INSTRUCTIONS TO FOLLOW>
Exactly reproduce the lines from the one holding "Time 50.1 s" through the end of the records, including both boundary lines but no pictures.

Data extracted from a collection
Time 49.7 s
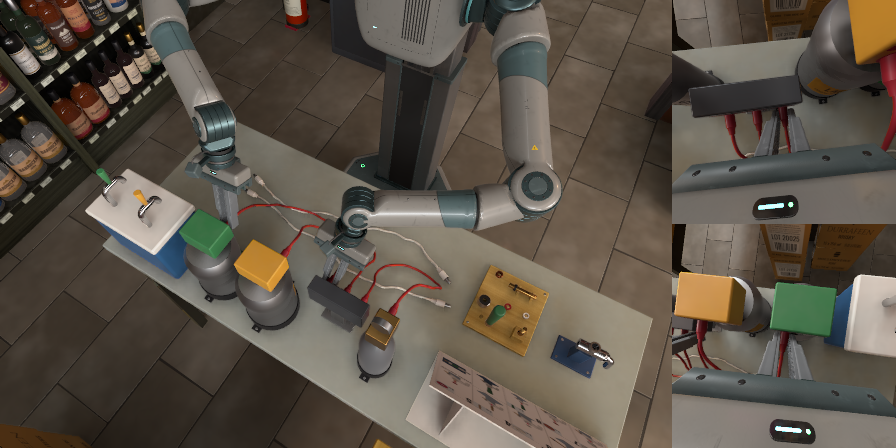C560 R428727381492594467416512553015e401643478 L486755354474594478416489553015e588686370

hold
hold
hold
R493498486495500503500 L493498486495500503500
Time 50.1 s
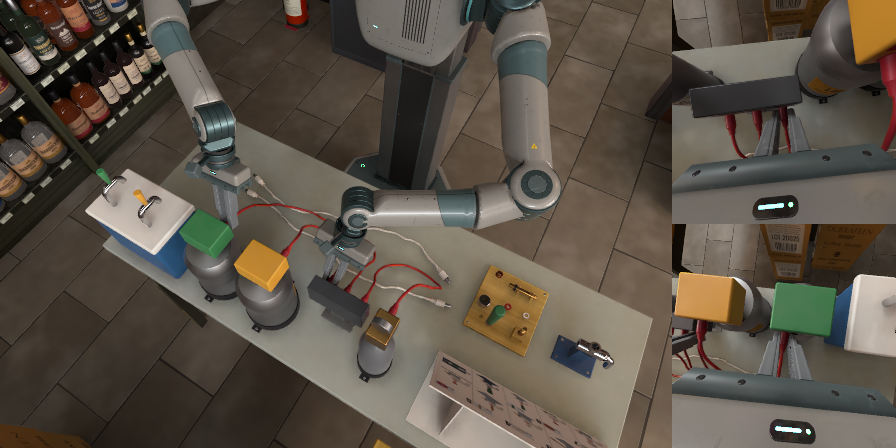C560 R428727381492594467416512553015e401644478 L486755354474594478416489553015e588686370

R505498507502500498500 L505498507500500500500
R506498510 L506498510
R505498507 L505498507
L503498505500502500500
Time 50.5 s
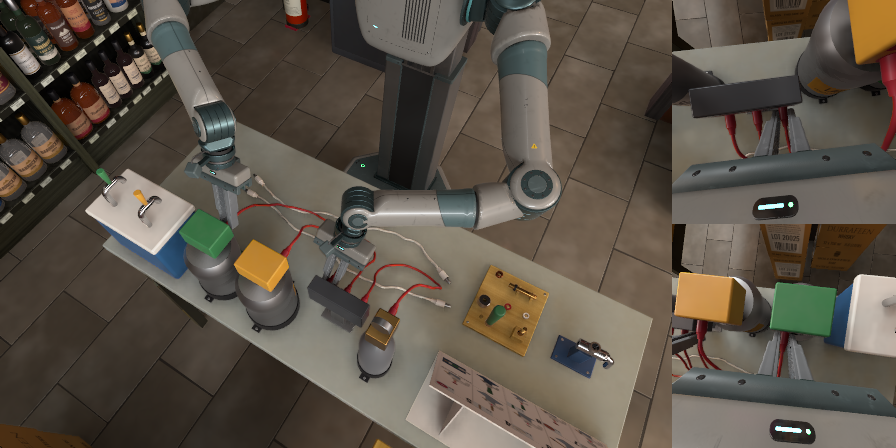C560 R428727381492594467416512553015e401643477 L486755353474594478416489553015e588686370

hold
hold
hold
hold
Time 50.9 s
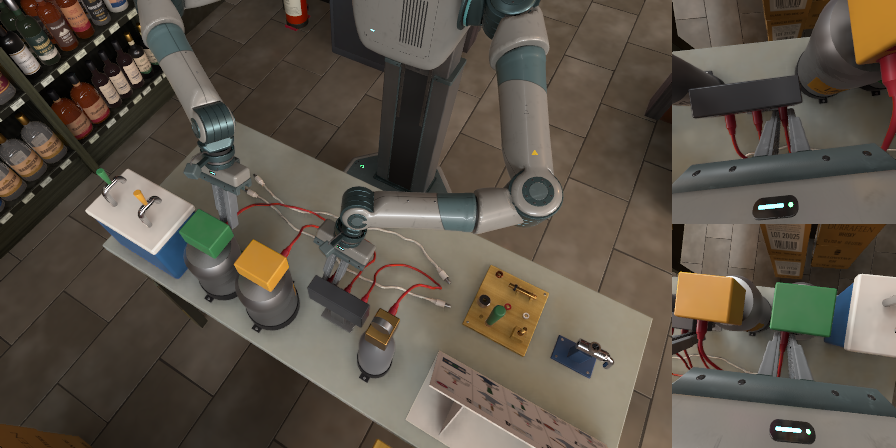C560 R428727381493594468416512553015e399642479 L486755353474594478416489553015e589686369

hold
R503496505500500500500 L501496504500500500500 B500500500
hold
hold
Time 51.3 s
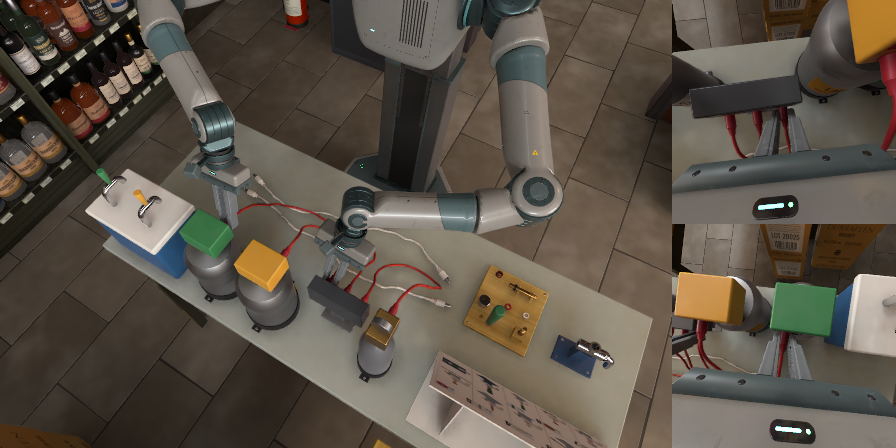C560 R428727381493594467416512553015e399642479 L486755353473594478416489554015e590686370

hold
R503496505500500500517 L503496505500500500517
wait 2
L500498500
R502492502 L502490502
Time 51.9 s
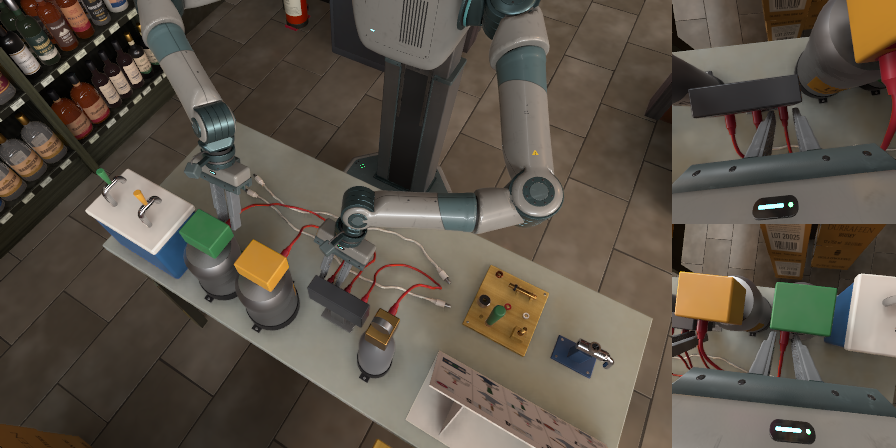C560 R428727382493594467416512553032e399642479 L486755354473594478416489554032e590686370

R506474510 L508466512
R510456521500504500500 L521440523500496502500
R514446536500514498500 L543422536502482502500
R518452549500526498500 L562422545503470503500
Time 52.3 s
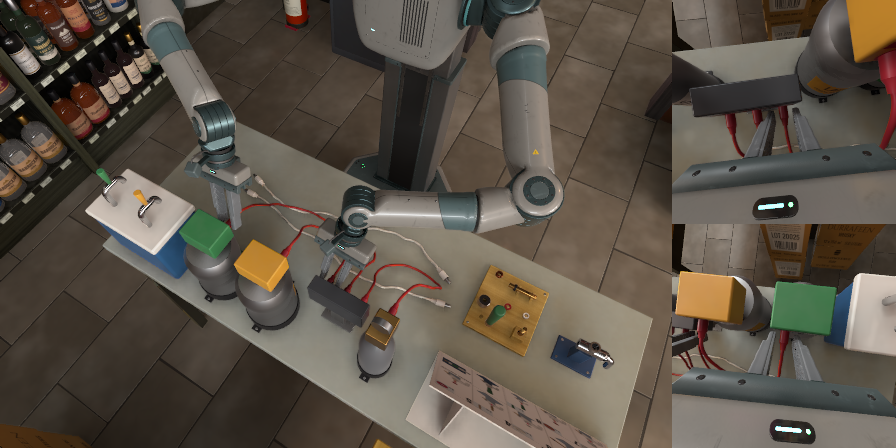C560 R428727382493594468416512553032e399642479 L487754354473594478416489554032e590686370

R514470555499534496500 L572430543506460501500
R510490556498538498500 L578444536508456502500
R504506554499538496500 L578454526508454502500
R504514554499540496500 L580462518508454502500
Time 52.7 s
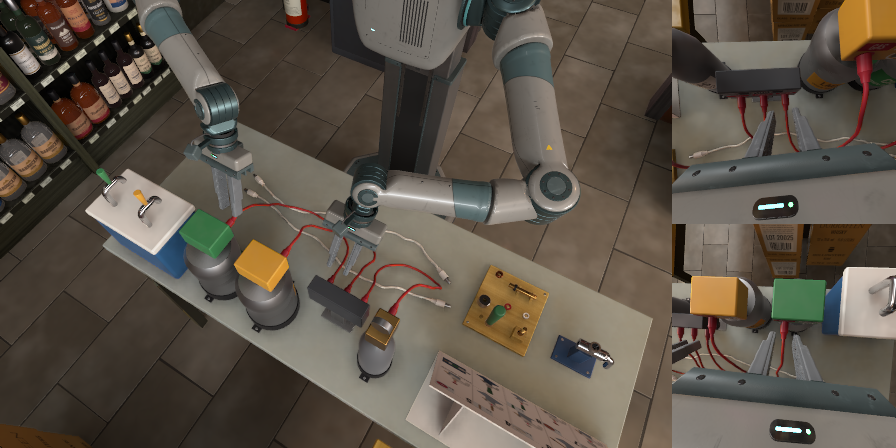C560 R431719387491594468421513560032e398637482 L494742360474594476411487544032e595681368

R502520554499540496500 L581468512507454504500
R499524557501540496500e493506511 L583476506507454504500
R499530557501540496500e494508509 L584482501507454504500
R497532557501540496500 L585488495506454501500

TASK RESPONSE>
Time 50.1 s
C560 R428727381492594467416512553015e401644478 L486755354474594478416489553015e588686370

R505498507502500498500 L505498507500500500500
R506498510 L506498510
R505498507 L505498507
L503498505500502500500
Time 50.5 s
C560 R428727381492594467416512553015e401643477 L486755353474594478416489553015e588686370

hold
hold
hold
hold
Time 50.9 s
C560 R428727381493594468416512553015e399642479 L486755353474594478416489553015e589686369

hold
R503496505500500500500 L501496504500500500500 B500500500
hold
hold
Time 51.3 s
C560 R428727381493594467416512553015e399642479 L486755353473594478416489554015e590686370

hold
R503496505500500500517 L503496505500500500517
wait 2
L500498500
R502492502 L502490502
Time 51.9 s
C560 R428727382493594467416512553032e399642479 L486755354473594478416489554032e590686370

R506474510 L508466512
R510456521500504500500 L521440523500496502500
R514446536500514498500 L543422536502482502500
R518452549500526498500 L562422545503470503500
Time 52.3 s
C560 R428727382493594468416512553032e399642479 L487754354473594478416489554032e590686370

R514470555499534496500 L572430543506460501500
R510490556498538498500 L578444536508456502500
R504506554499538496500 L578454526508454502500
R504514554499540496500 L580462518508454502500
Time 52.7 s
C560 R431719387491594468421513560032e398637482 L494742360474594476411487544032e595681368

R502520554499540496500 L581468512507454504500
R499524557501540496500e493506511 L583476506507454504500
R499530557501540496500e494508509 L584482501507454504500
R497532557501540496500 L585488495506454501500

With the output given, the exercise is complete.